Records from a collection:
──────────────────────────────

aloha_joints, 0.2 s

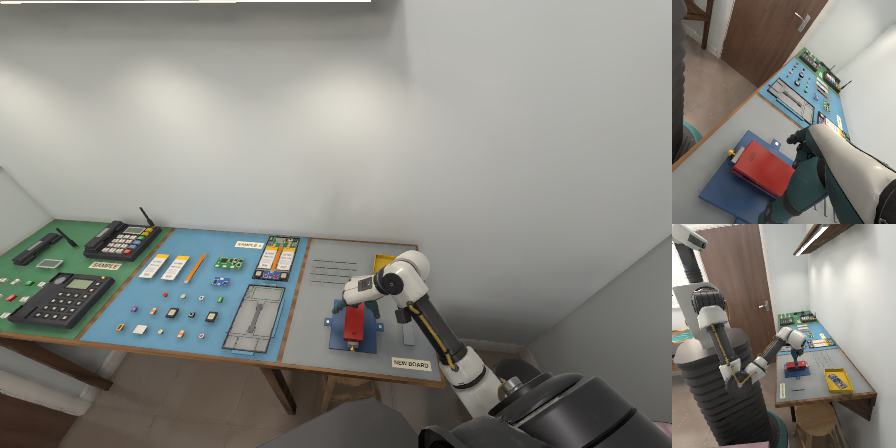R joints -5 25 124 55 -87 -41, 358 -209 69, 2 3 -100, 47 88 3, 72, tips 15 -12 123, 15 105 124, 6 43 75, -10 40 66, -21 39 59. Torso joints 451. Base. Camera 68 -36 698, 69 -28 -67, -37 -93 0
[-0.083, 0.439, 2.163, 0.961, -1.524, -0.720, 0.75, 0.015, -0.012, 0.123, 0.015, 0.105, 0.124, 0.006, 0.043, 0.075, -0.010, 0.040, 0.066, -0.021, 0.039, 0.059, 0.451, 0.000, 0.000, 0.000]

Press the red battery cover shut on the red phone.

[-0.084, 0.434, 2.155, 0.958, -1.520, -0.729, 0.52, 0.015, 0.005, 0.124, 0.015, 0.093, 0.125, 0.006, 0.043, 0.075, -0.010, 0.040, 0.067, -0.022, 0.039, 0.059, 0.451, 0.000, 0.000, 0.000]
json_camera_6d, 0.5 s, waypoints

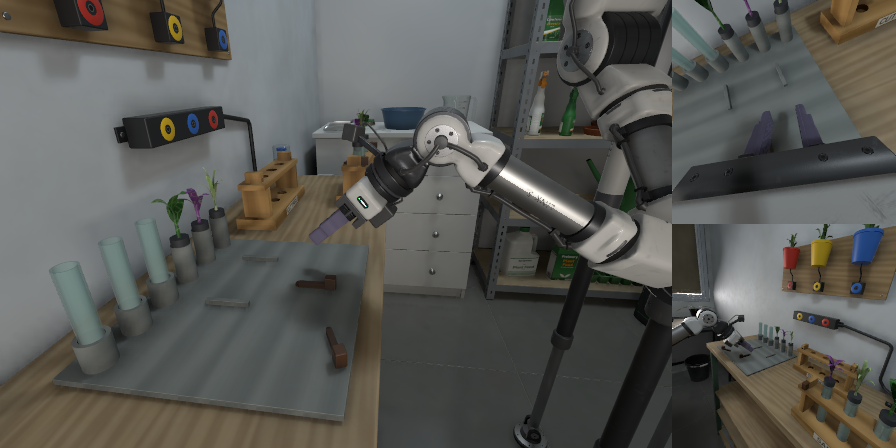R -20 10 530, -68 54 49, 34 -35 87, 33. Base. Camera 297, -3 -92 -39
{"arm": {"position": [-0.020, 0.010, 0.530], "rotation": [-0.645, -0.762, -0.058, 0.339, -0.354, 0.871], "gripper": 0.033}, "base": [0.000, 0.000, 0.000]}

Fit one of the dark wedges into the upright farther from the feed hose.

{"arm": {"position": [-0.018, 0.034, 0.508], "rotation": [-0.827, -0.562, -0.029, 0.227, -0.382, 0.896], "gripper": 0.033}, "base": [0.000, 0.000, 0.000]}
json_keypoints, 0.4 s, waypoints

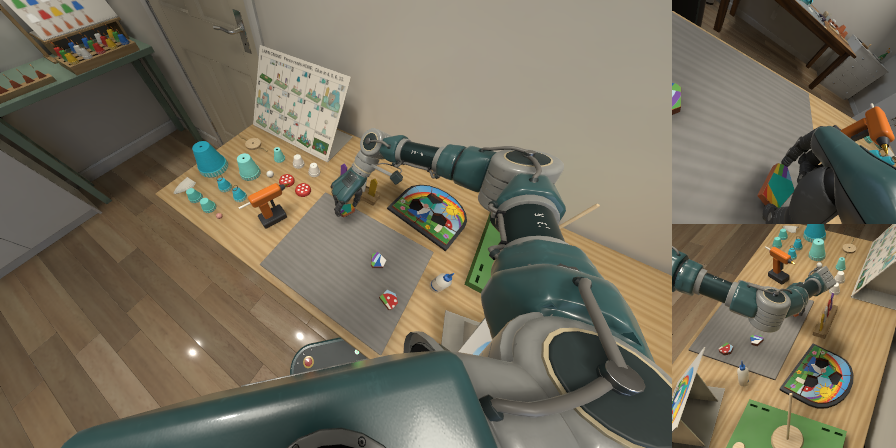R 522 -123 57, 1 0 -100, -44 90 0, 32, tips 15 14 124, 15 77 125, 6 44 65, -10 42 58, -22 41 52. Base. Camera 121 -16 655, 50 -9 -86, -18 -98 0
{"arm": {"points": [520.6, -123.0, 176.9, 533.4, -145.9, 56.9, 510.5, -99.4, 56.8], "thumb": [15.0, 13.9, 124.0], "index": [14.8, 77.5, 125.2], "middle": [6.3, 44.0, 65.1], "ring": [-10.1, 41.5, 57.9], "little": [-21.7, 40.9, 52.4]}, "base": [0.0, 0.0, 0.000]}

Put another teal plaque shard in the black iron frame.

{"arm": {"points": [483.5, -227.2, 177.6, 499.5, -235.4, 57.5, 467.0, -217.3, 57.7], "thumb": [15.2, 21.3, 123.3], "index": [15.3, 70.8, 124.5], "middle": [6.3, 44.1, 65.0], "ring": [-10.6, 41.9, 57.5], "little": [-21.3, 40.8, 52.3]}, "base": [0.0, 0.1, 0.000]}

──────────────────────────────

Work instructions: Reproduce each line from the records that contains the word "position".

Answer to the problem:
{"arm": {"position": [-0.020, 0.010, 0.530], "rotation": [-0.645, -0.762, -0.058, 0.339, -0.354, 0.871], "gripper": 0.033}, "base": [0.000, 0.000, 0.000]}
{"arm": {"position": [-0.018, 0.034, 0.508], "rotation": [-0.827, -0.562, -0.029, 0.227, -0.382, 0.896], "gripper": 0.033}, "base": [0.000, 0.000, 0.000]}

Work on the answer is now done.